I've been playing around with comps but I'm struggling a bit on how to account for the stylistic differences of a home (or whether that matters). Here's an example:
Subject house is a foreclosure listed at $86k. 4 Bed / 1 Bath. Given its square footage, I thought it would be a good candidate to conver to a 3/2, so I started trying to find comps that were 3/2 within a few streets that sold within the last 90 days. My comps sheet is below, which was inspired by J Scott's file he shared here at BP.
So here is my problem. The subject house is stylistically different than the comp houses I was able to find (subject house is all siding, comp houses were all brick ranch). The subject house is similar in design and layout to many other houses on its same street, but those are all 2/1, 3/1, or 4/1 properties, none of them have recent sales, and the highest Zestimate on any of those homes is $85k (and I know Zestimate is largely useless).

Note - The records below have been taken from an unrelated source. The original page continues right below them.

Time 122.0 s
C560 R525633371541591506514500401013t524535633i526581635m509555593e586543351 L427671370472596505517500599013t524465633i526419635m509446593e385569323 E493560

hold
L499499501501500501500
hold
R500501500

My comp analysis suggests that the ARV of a 3/2 would be in the neighborhood of $115k.
So, a question to all the flippers, how would you account or adjust your ARV calculations for this? I would expect that the comp properties have much more curb appeal than the subject property despite the square footage and metrics being similar-to-equal on paper. Is it foolish to assume that just because the house matches on paper, that it could fetch a price tag that is (conservatively) $20-$25k more than anything else on the street and in that style?
I know there is no perfect answer, but I would be curious to hear how experienced flippers account for these sort of factors and adjust their analysis.
I think you're asking a really great question here. It's the right question for sure, one that others may have skipped over.
Can you find a similar neighborhood nearby to see if style is having an effect on value in those areas?
Also, I think it will depend on the quality and style of the interior finish as well. If your rehab brings it stylistically up-to-date, then that seems to be of utmost importance to buyers right now over and above the curb appeal.
Curious to hear your decision!
I'm hoping some others might chime in on how they account for this type of thing. Obviously, not all houses are created equal, but comps are comps and there's got to be some way that people are able to quantify these things.